MaxEnt Loss: Constrained Maximum Entropy for Calibration under Out-of-Distribution Shift
Dexter Neo, Stefan Winkler, Tsuhan Chen
TL;DR
This work introduces MaxEnt Loss, a constrained maximum-entropy regularizer for calibration under out-of-distribution shifts. By maximizing entropy subject to training-derived mean and/or variance constraints, and integrating these through Lagrange multipliers, the method yields three end-to-end forms (Mean M, Variance V, Mean+Variance M+V) that improve calibration without sacrificing accuracy. It explicitly links MaxEnt to Focal loss and demonstrates, through extensive synthetic and real-world OOD benchmarks, that MaxEnt achieves state-of-the-art calibration across diverse datasets and remains compatible with pre- and post-calibration techniques such as label smoothing and temperature scaling. The approach also analyzes the role of local constraints and feature-norm ordering, and discusses limitations and directions for future work, including adaptive multiplier schemes to enhance robustness to unseen shifts.
Abstract
We present a new loss function that addresses the out-of-distribution (OOD) calibration problem.

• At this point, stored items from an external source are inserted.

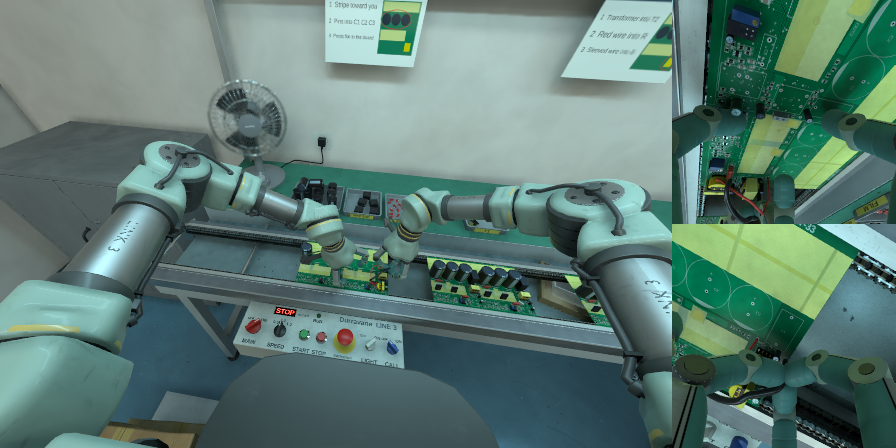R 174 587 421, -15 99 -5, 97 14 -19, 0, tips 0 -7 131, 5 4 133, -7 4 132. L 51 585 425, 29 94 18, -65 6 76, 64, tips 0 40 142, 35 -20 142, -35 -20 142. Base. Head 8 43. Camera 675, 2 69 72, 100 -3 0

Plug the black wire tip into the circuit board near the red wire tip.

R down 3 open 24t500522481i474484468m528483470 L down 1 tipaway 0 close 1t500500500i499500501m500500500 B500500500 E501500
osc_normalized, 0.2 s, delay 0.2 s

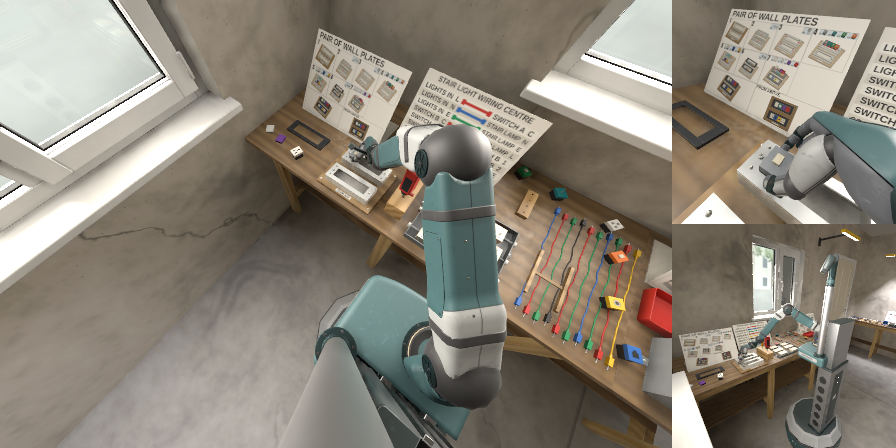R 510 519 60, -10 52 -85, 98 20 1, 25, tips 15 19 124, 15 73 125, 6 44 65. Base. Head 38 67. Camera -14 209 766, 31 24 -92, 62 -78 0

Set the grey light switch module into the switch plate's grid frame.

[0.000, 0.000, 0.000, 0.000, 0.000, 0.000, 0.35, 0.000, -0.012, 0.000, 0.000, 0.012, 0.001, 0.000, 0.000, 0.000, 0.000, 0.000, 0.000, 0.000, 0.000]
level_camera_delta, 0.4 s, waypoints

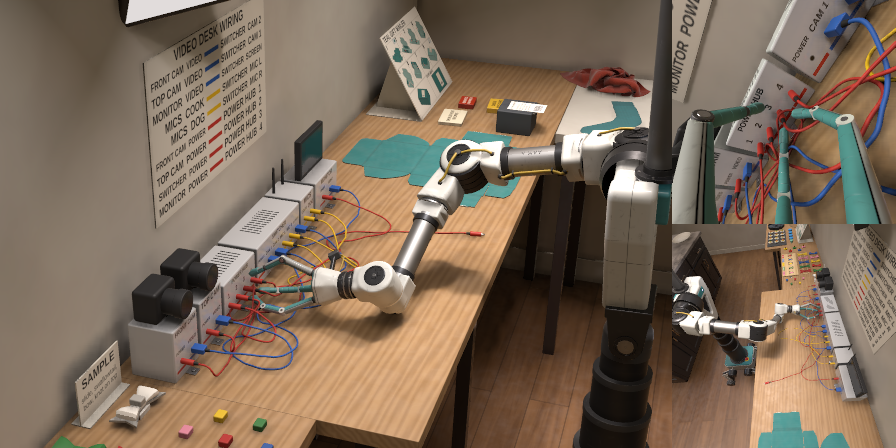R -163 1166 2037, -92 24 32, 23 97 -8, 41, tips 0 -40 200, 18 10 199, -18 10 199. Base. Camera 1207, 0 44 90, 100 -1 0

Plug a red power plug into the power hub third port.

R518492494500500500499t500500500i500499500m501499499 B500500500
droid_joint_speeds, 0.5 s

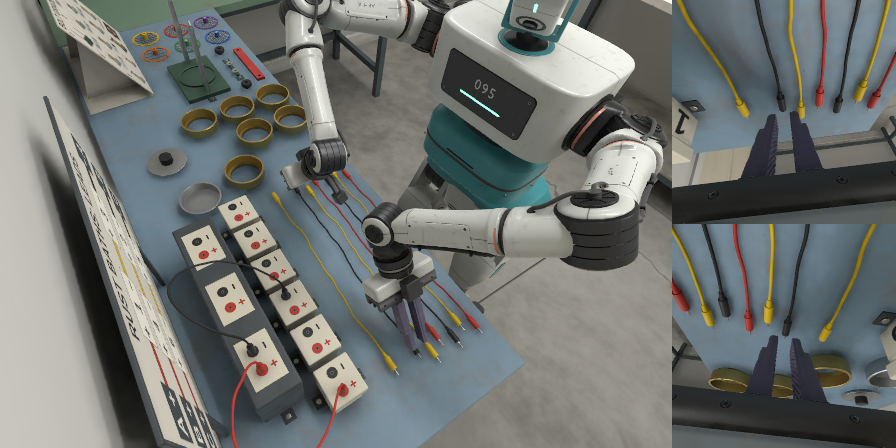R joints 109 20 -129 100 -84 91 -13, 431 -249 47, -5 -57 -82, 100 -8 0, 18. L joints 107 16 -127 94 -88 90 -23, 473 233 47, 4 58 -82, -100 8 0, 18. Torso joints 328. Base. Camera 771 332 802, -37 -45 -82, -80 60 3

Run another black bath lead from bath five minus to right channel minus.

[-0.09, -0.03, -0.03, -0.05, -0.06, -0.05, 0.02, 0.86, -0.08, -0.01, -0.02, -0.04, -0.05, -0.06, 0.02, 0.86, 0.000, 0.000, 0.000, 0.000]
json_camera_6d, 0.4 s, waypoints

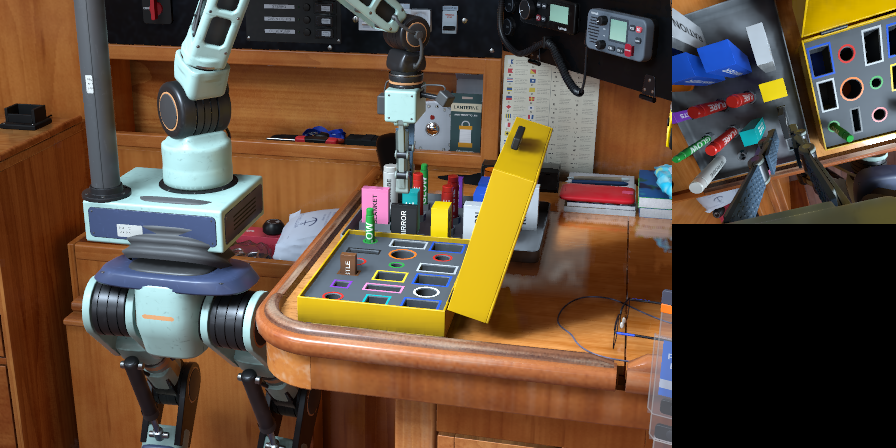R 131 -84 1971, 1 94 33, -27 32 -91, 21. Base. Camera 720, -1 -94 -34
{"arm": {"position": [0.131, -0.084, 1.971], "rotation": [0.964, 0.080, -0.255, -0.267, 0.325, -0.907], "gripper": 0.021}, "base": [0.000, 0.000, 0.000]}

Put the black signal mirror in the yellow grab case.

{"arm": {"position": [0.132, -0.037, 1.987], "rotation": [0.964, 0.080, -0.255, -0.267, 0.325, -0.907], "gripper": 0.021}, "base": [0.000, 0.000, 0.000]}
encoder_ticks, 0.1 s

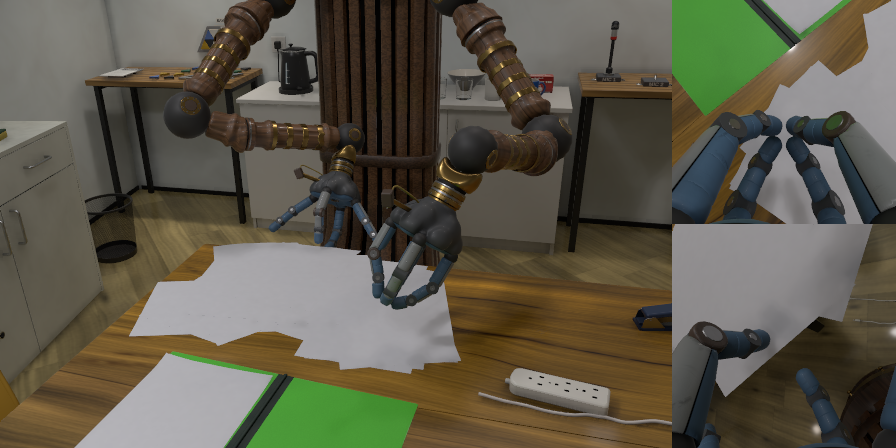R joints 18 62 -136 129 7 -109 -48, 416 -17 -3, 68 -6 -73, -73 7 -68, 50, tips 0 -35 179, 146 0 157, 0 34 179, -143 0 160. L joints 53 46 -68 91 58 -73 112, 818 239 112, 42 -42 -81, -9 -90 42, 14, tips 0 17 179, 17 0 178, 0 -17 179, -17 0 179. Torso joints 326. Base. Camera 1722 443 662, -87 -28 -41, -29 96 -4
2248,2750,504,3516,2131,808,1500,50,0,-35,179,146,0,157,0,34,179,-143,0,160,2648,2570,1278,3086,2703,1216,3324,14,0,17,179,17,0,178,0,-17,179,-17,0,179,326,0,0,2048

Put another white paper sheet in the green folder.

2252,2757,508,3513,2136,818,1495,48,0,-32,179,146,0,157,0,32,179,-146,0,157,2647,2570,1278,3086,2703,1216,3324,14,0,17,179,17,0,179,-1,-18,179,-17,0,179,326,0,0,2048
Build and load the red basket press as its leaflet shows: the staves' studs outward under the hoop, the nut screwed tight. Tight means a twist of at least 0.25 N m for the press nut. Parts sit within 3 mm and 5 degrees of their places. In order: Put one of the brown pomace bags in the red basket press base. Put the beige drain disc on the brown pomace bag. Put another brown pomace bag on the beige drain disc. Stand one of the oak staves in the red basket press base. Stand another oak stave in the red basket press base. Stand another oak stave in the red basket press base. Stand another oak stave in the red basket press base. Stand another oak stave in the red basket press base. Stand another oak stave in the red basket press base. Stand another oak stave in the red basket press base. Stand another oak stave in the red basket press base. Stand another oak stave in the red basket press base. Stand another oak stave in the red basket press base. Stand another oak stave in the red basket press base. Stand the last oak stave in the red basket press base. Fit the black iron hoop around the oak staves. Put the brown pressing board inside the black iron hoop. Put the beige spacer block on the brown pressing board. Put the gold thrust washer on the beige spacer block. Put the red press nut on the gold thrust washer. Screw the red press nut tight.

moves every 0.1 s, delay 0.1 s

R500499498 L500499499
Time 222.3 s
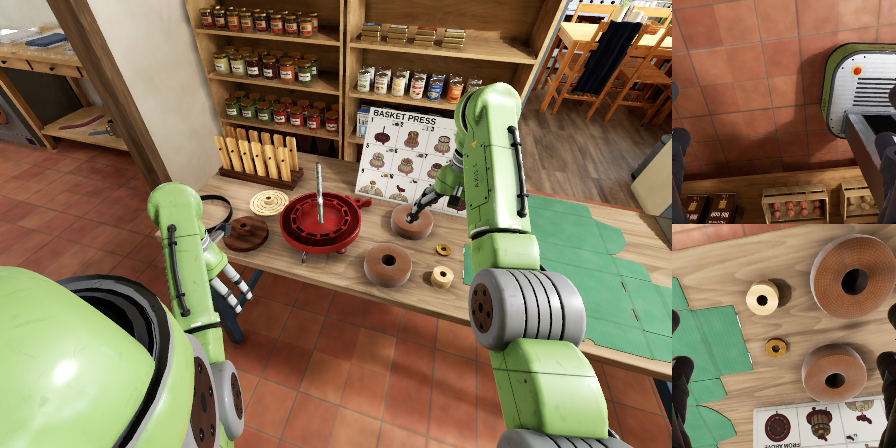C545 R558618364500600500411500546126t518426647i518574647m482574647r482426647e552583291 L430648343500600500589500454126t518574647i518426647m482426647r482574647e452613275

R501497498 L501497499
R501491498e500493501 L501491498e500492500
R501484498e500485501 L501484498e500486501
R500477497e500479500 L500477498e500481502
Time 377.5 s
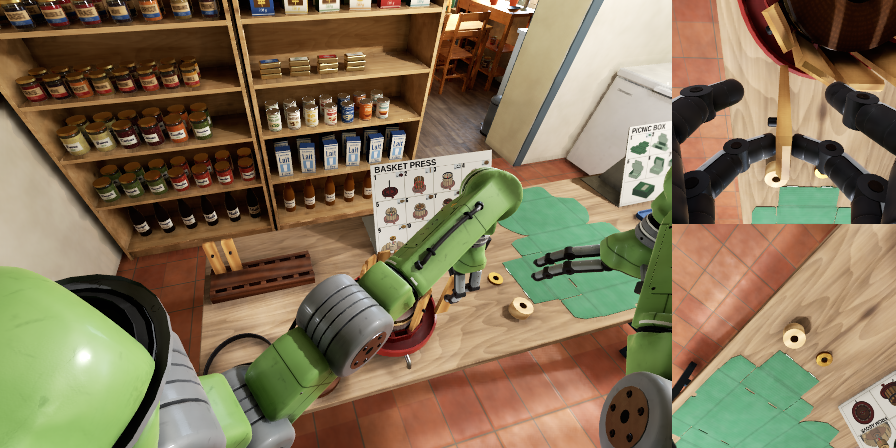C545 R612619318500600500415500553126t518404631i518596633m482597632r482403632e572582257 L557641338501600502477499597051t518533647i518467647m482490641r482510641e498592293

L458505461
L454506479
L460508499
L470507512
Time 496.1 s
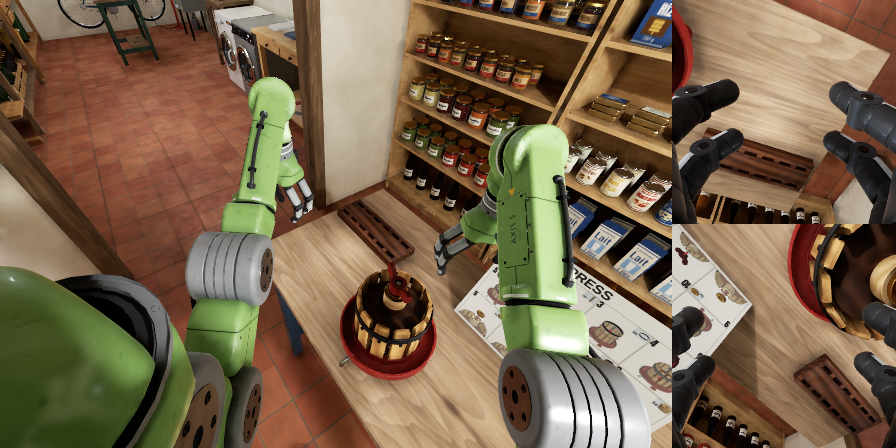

While many objective functions have been proposed to effectively calibrate models in-distribution, our findings show that they do not always fare well OOD. Based on the Principle of Maximum Entropy, we incorporate helpful statistical constraints observed during training, delivering better model calibration without sacrificing accuracy. We provide theoretical analysis and show empirically that our method works well in practice, achieving state-of-the-art calibration on both synthetic and real-world benchmarks.